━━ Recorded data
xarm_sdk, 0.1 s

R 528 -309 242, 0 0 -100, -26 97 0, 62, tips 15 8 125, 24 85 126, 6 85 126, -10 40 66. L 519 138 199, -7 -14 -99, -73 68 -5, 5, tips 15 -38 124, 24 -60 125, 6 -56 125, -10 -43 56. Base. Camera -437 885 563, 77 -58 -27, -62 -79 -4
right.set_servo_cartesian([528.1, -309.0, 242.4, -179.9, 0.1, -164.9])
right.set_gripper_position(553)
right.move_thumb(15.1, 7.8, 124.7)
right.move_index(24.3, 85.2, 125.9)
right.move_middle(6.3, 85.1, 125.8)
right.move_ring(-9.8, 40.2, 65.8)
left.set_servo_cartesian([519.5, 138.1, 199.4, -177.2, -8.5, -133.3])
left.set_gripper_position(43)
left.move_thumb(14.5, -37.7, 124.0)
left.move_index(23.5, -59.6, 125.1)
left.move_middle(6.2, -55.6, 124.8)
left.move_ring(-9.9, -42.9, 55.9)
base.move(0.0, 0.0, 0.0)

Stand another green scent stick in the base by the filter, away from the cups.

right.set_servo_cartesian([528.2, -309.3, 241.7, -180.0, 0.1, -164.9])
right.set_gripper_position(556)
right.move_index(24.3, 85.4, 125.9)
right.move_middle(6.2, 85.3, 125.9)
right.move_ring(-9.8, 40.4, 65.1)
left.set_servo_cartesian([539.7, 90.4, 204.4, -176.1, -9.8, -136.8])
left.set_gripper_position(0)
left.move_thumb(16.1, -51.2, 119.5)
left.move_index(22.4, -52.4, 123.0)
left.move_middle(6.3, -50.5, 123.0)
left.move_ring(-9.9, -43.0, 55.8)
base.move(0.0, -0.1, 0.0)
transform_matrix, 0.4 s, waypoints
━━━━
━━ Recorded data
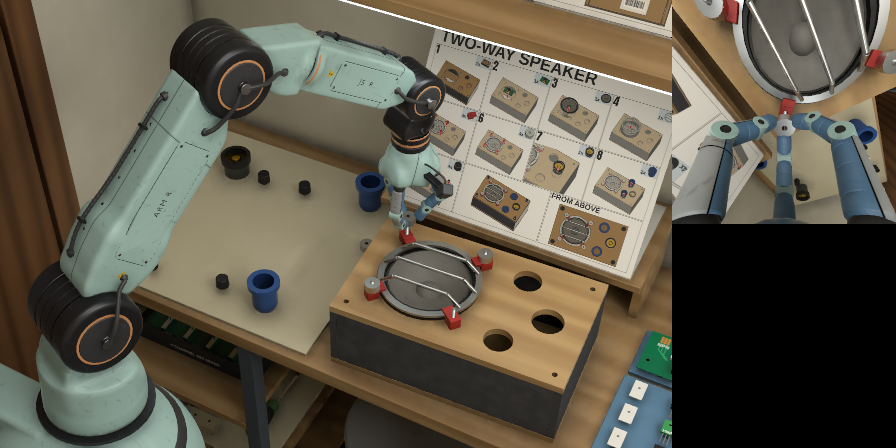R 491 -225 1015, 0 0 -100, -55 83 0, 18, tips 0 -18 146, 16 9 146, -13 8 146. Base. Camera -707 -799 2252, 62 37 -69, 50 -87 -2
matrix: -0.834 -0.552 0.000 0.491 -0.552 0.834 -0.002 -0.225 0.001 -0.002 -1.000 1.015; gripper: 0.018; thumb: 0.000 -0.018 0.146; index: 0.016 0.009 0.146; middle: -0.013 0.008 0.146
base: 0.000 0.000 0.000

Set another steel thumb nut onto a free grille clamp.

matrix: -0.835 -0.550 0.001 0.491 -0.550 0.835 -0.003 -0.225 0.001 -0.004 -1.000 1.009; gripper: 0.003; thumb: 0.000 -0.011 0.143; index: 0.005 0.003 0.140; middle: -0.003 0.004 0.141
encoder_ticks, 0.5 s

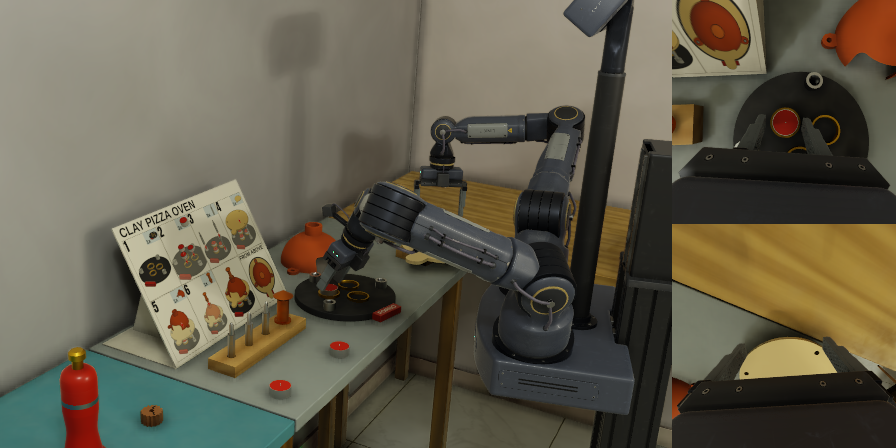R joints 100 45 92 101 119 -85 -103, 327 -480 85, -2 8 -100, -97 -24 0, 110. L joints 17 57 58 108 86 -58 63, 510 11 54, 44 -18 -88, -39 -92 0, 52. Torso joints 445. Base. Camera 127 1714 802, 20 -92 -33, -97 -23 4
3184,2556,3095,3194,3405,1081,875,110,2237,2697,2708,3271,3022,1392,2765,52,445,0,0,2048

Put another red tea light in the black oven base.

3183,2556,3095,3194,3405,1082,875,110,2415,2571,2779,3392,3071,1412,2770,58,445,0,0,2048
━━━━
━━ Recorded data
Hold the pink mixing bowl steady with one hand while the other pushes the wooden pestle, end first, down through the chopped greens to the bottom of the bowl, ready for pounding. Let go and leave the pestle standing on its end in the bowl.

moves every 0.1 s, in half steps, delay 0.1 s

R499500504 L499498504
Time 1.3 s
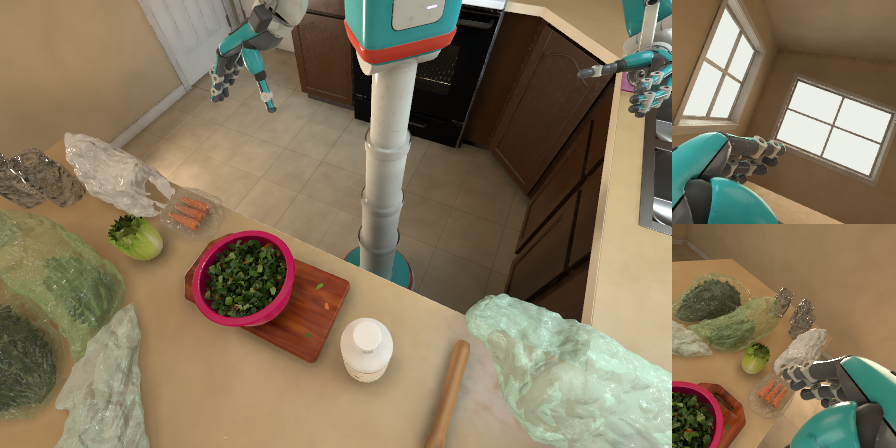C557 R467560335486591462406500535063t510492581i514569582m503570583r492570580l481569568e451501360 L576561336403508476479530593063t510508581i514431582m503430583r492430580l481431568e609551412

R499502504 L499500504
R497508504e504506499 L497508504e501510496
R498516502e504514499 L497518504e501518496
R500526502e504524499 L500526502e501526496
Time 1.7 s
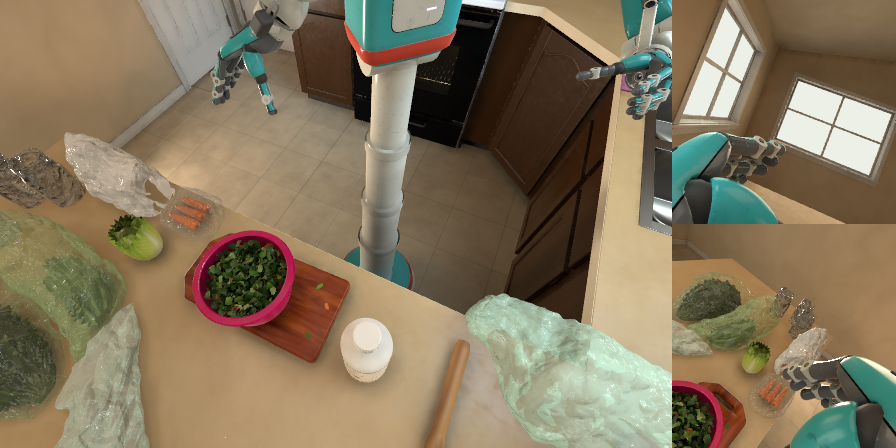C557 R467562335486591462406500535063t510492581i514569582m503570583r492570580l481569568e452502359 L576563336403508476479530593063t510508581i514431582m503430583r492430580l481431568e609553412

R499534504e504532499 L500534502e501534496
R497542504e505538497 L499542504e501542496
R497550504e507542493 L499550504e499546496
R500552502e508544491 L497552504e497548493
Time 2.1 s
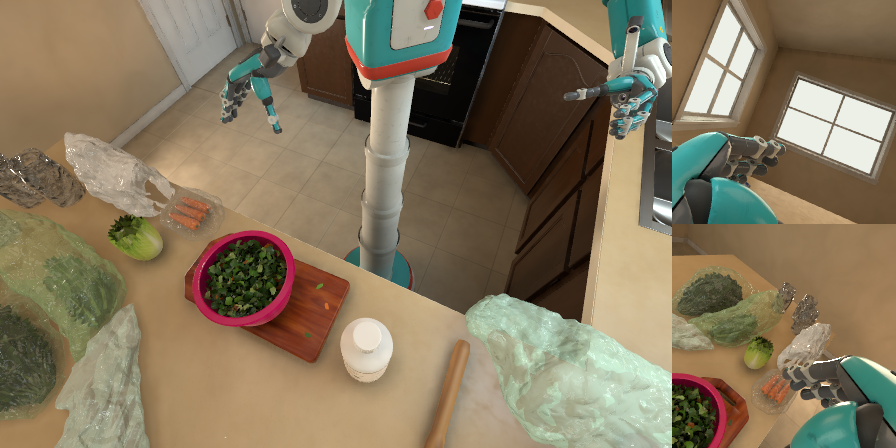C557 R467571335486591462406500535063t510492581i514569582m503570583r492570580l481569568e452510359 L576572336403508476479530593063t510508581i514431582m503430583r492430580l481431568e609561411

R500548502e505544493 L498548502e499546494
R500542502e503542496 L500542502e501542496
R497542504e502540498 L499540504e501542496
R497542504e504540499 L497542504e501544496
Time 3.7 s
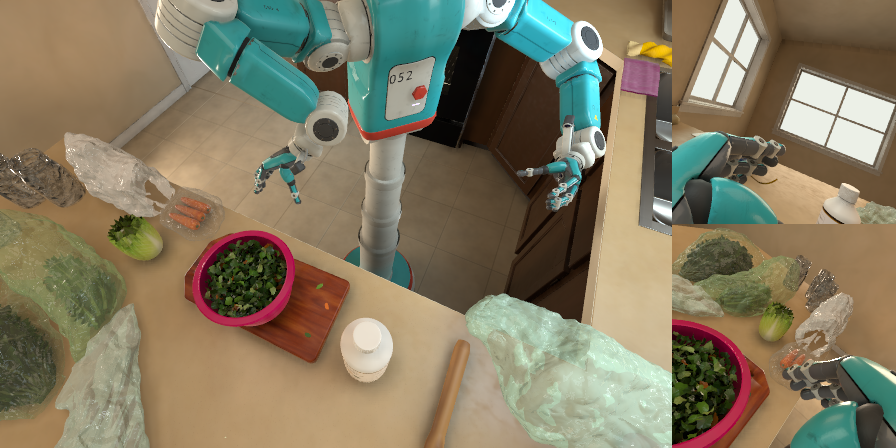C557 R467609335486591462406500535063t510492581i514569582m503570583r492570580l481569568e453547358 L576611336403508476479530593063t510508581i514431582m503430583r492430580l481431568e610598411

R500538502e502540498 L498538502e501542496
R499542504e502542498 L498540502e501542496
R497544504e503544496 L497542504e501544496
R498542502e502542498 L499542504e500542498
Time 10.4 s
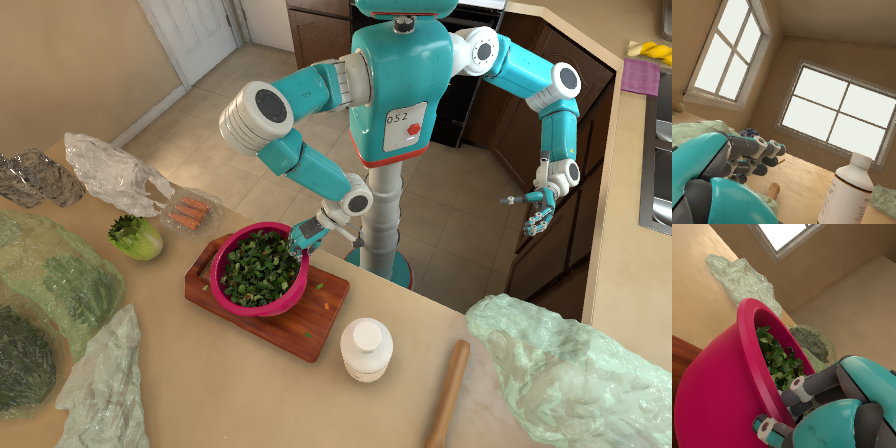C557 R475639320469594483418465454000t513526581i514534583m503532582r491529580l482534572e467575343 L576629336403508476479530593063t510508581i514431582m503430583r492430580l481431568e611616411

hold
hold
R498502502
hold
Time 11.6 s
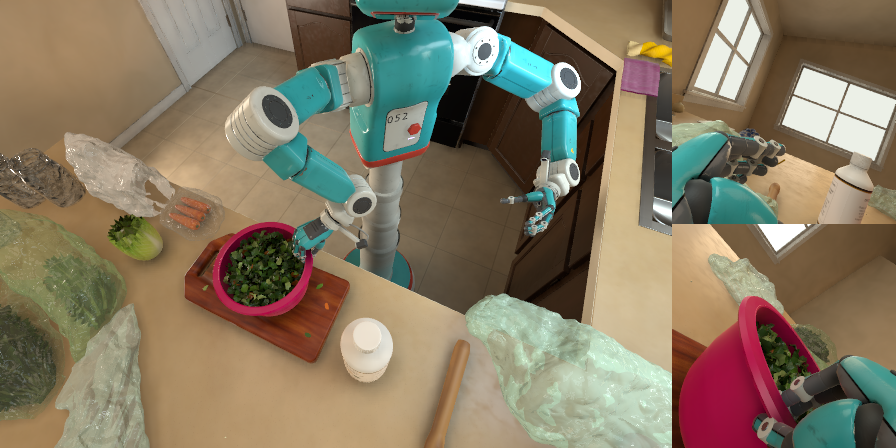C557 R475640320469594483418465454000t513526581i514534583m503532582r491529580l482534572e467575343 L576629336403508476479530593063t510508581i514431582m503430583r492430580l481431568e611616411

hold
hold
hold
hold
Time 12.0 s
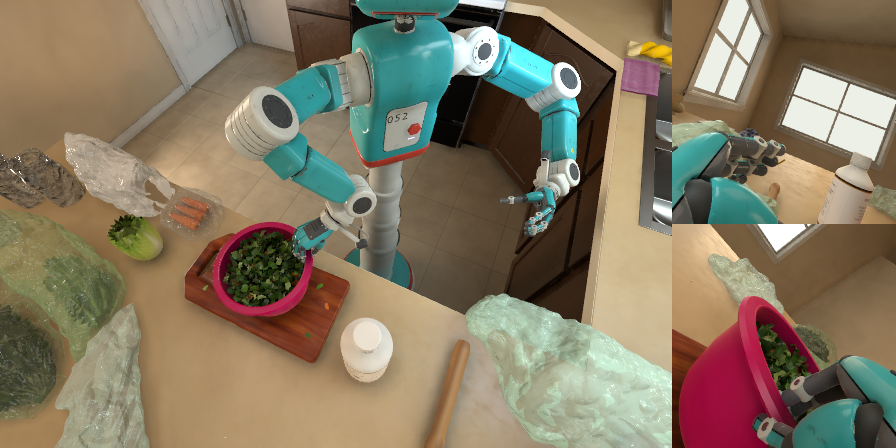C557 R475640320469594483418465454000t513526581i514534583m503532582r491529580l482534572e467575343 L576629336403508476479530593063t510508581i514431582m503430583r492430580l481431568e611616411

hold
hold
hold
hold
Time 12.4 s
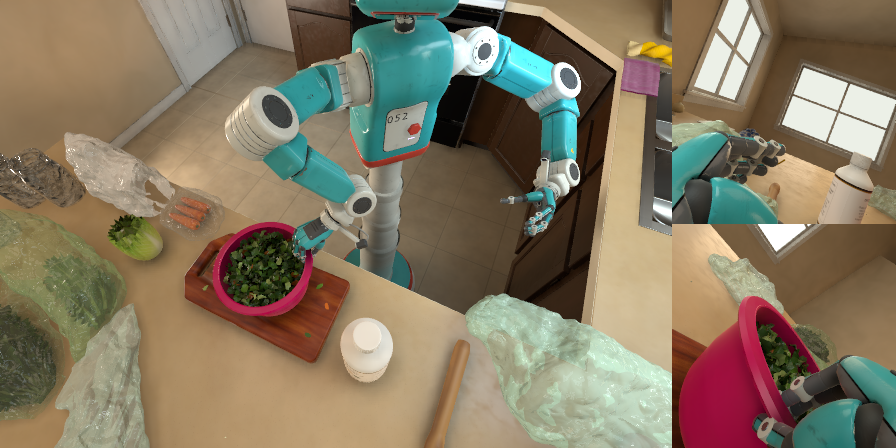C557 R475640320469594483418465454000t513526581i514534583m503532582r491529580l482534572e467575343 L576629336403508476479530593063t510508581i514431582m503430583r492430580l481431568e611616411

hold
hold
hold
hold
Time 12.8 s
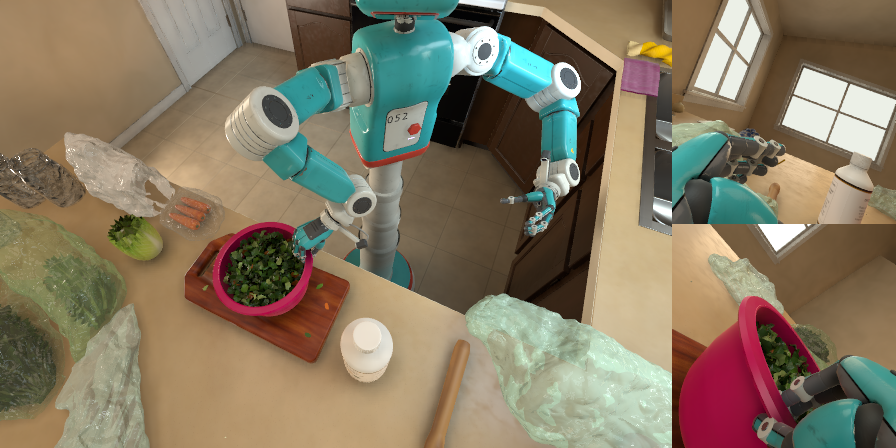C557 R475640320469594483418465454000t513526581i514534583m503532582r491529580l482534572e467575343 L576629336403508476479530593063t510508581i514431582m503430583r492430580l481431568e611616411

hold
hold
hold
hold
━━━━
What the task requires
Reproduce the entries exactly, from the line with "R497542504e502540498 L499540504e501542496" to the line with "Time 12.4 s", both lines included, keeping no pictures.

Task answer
R497542504e502540498 L499540504e501542496
R497542504e504540499 L497542504e501544496
Time 3.7 s
C557 R467609335486591462406500535063t510492581i514569582m503570583r492570580l481569568e453547358 L576611336403508476479530593063t510508581i514431582m503430583r492430580l481431568e610598411

R500538502e502540498 L498538502e501542496
R499542504e502542498 L498540502e501542496
R497544504e503544496 L497542504e501544496
R498542502e502542498 L499542504e500542498
Time 10.4 s
C557 R475639320469594483418465454000t513526581i514534583m503532582r491529580l482534572e467575343 L576629336403508476479530593063t510508581i514431582m503430583r492430580l481431568e611616411

hold
hold
R498502502
hold
Time 11.6 s
C557 R475640320469594483418465454000t513526581i514534583m503532582r491529580l482534572e467575343 L576629336403508476479530593063t510508581i514431582m503430583r492430580l481431568e611616411

hold
hold
hold
hold
Time 12.0 s
C557 R475640320469594483418465454000t513526581i514534583m503532582r491529580l482534572e467575343 L576629336403508476479530593063t510508581i514431582m503430583r492430580l481431568e611616411

hold
hold
hold
hold
Time 12.4 s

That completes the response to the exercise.